I bought a 3-lb rack of beef back ribs, cut most of the meat off to cook separately, coated the (rather meaty) bones with about 2 Tbsp of tomato paste, and roasted them for an hour at 400F. When they were about done, I sauteed about 1/4 of a a chopped onion in the stock pot in about 1/4 cup of beef tallow that I had left over from the last time I cooked beef. I put the bones and juices into the stock pot, and added water well above the level of the bones in the pot. I brought it
just to a simmer, then turned the heat back down so that it would simmer very gently.

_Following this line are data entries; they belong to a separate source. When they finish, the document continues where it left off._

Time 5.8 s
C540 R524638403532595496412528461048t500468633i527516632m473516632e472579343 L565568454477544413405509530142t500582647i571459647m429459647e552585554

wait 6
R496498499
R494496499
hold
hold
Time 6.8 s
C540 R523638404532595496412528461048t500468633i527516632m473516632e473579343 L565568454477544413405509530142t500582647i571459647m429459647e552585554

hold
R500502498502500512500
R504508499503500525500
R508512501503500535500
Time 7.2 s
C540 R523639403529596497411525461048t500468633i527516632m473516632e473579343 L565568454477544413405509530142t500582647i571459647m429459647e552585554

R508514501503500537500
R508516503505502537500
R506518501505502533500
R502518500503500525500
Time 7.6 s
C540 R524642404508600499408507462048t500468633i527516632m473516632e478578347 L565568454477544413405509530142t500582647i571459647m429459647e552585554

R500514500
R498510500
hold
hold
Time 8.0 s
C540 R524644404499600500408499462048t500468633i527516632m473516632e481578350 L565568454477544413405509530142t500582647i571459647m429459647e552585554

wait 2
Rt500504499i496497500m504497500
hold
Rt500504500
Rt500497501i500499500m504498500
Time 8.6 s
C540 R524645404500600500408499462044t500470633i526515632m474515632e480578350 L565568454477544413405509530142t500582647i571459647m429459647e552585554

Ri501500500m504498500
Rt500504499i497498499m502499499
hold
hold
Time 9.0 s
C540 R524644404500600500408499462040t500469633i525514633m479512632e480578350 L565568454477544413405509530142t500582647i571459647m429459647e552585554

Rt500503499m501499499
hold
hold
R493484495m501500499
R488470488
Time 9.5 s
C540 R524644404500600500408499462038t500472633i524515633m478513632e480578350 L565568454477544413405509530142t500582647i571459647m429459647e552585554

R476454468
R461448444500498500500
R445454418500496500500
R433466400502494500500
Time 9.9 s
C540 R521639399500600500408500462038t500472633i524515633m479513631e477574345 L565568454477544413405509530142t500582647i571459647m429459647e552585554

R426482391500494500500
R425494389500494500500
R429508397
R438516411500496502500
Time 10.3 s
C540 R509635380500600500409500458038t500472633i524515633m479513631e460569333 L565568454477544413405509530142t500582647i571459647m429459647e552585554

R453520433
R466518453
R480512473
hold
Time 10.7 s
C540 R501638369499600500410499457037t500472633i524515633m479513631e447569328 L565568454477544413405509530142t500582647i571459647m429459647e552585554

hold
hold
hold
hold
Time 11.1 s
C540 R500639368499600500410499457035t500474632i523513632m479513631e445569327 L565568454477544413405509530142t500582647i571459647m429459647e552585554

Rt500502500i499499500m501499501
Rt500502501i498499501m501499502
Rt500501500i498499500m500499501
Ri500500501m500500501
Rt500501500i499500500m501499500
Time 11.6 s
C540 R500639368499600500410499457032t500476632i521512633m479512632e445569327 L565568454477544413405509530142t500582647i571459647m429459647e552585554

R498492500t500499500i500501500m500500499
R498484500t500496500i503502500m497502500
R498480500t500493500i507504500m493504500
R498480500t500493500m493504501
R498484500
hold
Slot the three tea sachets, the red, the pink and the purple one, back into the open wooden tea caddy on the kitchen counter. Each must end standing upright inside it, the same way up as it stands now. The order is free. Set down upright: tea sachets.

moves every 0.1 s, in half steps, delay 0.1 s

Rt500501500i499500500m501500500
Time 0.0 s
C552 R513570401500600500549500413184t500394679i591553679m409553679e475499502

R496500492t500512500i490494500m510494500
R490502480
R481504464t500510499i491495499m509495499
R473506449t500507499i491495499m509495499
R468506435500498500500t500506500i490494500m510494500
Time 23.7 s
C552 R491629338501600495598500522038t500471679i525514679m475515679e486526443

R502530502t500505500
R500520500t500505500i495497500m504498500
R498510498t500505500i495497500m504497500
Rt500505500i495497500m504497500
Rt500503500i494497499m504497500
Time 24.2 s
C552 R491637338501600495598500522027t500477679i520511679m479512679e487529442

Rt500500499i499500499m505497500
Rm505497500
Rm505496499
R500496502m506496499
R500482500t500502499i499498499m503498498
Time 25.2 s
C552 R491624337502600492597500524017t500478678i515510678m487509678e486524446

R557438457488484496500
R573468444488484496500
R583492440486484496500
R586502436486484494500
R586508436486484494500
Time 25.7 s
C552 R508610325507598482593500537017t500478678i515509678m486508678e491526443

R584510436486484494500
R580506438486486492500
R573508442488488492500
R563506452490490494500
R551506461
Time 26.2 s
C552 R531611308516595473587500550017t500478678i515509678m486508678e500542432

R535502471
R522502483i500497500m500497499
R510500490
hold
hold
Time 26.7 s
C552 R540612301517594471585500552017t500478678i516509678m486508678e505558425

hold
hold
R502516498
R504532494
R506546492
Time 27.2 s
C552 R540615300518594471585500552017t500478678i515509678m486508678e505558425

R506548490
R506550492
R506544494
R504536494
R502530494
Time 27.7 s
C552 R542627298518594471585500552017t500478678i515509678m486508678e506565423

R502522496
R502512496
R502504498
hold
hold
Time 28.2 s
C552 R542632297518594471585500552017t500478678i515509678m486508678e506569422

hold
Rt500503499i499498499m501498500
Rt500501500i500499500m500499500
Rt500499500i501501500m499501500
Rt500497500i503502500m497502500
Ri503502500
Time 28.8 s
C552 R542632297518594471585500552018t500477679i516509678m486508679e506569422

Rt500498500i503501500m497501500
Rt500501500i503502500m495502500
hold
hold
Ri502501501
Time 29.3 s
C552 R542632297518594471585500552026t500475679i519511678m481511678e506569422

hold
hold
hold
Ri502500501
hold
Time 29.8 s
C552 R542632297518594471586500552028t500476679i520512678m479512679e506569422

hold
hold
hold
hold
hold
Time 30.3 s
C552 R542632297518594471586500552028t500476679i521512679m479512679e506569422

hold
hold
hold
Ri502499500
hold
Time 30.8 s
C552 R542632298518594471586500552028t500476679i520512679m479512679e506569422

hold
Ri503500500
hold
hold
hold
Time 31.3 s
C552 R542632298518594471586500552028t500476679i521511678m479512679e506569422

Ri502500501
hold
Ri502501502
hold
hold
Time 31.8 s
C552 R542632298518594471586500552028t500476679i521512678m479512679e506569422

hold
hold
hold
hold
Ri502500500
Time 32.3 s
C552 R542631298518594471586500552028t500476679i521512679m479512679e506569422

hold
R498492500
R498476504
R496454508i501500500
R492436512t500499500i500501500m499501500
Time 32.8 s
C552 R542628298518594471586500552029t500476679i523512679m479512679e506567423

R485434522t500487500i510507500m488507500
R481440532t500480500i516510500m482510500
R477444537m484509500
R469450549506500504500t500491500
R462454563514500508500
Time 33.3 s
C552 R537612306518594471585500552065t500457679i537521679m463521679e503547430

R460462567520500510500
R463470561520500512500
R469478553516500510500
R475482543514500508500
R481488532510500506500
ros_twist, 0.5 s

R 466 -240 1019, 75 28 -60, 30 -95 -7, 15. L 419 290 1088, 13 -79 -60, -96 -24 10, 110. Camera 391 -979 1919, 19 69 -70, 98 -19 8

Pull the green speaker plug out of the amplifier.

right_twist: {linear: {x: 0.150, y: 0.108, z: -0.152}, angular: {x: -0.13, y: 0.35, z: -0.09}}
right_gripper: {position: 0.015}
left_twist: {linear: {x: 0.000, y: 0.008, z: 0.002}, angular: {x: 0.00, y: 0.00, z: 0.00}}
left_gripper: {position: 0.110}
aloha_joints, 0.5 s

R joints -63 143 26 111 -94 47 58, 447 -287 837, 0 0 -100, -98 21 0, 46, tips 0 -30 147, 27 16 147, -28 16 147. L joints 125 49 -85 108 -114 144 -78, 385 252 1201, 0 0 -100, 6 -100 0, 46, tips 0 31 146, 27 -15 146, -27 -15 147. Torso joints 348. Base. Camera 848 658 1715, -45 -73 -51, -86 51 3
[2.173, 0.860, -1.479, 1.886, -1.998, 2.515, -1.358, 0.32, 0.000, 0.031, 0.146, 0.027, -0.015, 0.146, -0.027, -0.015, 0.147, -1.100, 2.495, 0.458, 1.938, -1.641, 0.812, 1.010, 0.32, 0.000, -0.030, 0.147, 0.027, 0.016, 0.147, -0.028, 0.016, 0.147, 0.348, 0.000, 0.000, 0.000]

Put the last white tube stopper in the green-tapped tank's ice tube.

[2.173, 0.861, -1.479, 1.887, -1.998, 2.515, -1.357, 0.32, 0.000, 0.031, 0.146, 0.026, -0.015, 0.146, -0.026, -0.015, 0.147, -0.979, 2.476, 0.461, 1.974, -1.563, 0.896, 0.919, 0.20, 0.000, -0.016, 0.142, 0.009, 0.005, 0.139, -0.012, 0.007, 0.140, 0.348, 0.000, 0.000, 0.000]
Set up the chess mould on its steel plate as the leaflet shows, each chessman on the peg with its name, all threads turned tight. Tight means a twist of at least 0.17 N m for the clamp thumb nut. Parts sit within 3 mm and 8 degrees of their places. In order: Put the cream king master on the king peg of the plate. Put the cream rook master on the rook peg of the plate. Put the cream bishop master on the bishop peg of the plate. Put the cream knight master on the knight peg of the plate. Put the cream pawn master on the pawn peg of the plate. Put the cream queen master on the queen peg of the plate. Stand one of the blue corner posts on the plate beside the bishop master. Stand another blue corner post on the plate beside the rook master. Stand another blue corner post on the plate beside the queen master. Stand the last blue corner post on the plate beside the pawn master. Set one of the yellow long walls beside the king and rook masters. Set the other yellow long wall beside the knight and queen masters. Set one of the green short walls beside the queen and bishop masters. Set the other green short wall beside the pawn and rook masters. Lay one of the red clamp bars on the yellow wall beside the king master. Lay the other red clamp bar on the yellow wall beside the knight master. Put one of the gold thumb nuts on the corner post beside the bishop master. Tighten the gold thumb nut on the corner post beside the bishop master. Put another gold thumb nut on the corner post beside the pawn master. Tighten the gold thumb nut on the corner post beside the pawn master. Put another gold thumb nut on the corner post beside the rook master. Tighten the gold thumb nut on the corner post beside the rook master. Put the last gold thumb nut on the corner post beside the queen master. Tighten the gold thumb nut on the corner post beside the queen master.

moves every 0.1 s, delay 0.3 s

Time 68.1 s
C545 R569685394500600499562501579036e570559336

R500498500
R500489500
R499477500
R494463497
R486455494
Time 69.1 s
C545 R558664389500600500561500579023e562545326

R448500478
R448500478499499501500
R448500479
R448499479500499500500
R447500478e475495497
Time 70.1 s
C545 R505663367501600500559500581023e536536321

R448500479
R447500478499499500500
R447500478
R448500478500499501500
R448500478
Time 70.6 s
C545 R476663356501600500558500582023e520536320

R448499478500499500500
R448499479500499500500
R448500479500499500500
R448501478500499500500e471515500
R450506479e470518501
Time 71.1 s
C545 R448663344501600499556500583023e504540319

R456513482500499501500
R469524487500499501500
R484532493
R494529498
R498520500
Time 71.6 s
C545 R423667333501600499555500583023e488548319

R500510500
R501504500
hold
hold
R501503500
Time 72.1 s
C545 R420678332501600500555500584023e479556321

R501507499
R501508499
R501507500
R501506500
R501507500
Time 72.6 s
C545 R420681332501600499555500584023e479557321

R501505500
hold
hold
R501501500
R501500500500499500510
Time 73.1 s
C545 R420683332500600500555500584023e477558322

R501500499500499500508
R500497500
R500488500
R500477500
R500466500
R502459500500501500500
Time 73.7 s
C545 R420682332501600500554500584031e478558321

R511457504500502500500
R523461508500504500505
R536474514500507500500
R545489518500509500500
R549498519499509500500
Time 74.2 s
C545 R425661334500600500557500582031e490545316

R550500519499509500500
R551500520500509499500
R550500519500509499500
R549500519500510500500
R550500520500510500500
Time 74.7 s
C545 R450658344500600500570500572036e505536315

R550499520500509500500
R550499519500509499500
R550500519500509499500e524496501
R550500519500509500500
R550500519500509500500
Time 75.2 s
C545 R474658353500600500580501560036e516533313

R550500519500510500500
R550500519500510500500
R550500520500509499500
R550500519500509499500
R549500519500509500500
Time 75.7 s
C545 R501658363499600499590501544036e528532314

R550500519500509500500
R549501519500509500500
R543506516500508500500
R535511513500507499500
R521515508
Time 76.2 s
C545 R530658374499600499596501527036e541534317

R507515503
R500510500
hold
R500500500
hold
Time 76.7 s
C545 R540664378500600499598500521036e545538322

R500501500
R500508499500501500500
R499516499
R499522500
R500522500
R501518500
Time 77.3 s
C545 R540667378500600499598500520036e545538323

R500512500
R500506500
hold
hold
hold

Four hours later, I had to cook myself a steak that I foolishly had pulled out of the freezer, and I also found some mushrooms on sale for a buck that day. I sauteed the mushrooms in butter, dumped half of the mushrooms and juice into the stock pot, cooked the steak, deglazed the pan, and put
that into the stockpot. I could have done the mushrooms earlier with the onion, but I wanted a few with my steak.
About four hours after that, it had cooked down about half-way, so I cooled it, strained it and put it in the fridge overnight. A stainless steel coffee filter is my favorite gadget for making stock and rendering fats, btw.
There was almost a cup of fat on top, so I rendered it down gently on the stove (like you would to make clarified butter). The rest of the stock is fabulous, although it could have cooked down more. It's a little watery. I'll know for next time.
The stock is fabulous, and so is the tallow! Beef tallow usually has a waxy, weird taste to me, and this stuff is almost as flavourful as the stock. Nice orangey colour from the tomato and beef.
Umami FTW!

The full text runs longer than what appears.